For these separated volumes, GiD internally checks whether there exists a unique solid-rigid movement between two surfaces and creates the contact between both. There is the possibility of the existence of more than one solid-rigid movement between two of them. In this situation, GiD asks for the point image of a particular original point to define the movement and, consequently, applies the right contact.

With this command it is possible to create several objects which are:

• Rectangle
• Polygon
• Circle
• Sphere
• Cylinder
• Cone
• Prism
• Torus

When creating an object, GiD asks for a center and a normal. To enter the coordinates of the center you can click on the screen or select an existing point (see section Point definition). To enter the normal, GiD displays a window where you can choose one of the three axes or enter the coordinates of a point.

The button In screen of the Enter normal window, lets you manually enter the coordinates of the point which defines the normal: you can directly click on the screen or pick an existing point using the option Join C-a of the Contextual mouse menu.

When using the commands sphere, cylinder, cone, prism or torus the volume of the object is also created.

The deletion of entities can be done in two ways: at one level (point, line, surface or volume) or erasing all entities at once. A selection is made (see section Entities selection) in both cases. After pressing escape (see section Escape), the entities are erased.

To avoid erasing the selected entities, press Clear selection in the Contextual menu.

Entities which depend on higher entities, cannot be erased. For example, if a surface is created over some lines, it is necessary to erase the surface before erasing the lines.

These are GiD editing options for geometrical entities:

• Move point
• Divide lines, polylines or surfaces
• Join lines end points
• Force lines to be tangent
• Swap arc
• Ecplode or edit polylines
• Edit SurfMesh
• Edit NURBS lines or surfaces
• Convert to NURBS lines or surfaces
• Simplify NURBS lines or surfaces
• Hole NURBS surface
• Collapse or Uncollapse entities or model
• Intersections between entities
• Surface or volume boolean operations

By using this command, an existing point is selected and moved. The new position is entered in the usual way (see section Point definition). If the new position is an existing point (when using join), GiD will determine the distance between the points and ask if they should be joined. If answered yes, both points are converted into one. Lines and surfaces joined to the point are also moved and deformed to maintain their links.

Command Divide, can be applied either to lines, polylines or surfaces (trimmed surfaces included).

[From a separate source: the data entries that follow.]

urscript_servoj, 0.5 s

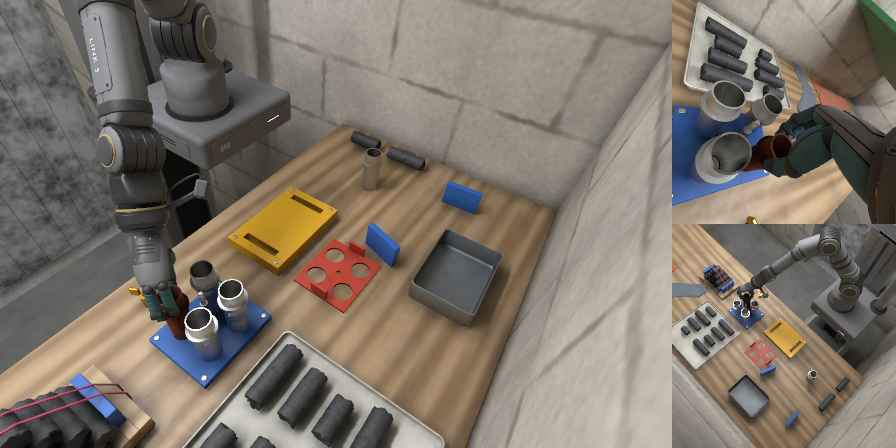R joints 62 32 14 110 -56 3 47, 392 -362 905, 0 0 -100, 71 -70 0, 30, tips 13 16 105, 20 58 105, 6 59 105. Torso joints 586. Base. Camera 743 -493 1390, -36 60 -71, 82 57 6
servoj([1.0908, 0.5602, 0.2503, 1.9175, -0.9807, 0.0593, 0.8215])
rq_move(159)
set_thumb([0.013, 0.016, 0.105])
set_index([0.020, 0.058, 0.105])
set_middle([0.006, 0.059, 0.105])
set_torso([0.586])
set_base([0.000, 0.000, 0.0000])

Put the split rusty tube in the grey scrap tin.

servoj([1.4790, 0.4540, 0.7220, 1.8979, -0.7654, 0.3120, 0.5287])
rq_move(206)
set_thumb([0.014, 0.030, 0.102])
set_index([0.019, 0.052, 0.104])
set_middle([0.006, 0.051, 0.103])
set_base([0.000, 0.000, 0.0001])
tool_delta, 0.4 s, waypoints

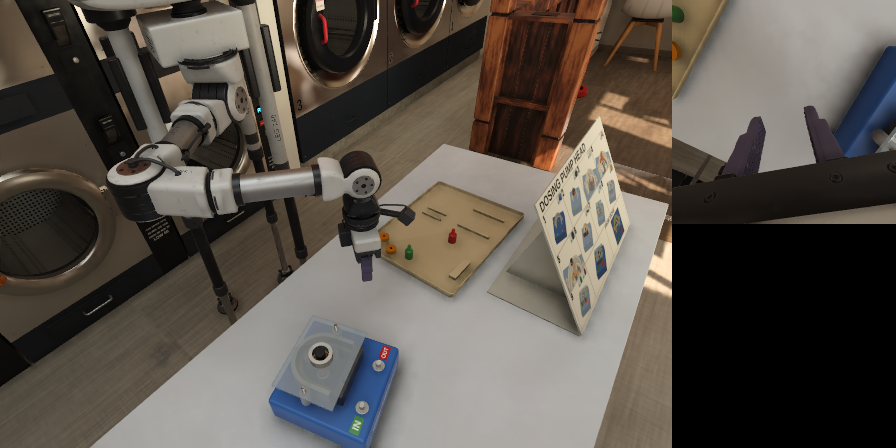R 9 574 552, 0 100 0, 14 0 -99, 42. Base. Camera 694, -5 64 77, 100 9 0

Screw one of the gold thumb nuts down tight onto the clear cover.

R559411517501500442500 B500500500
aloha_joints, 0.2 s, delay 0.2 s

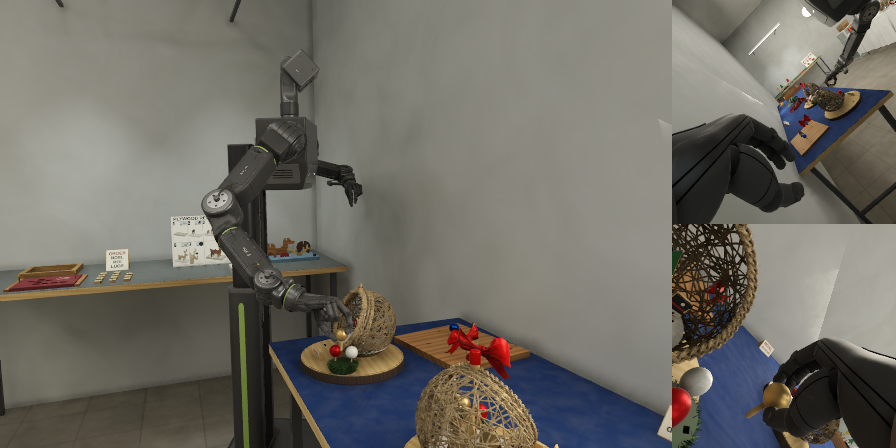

In case of polylines, the user must choose an existing interior point. The polyline will be converted into two lines that may or not be polylines.
Polyline division have an option Angle that permits to divide the polyline in all the points where the angle between the sub lines before and after is bigger than the given one.

Caution: An interior point must belong to level one of a polyline (see section Polyline creation).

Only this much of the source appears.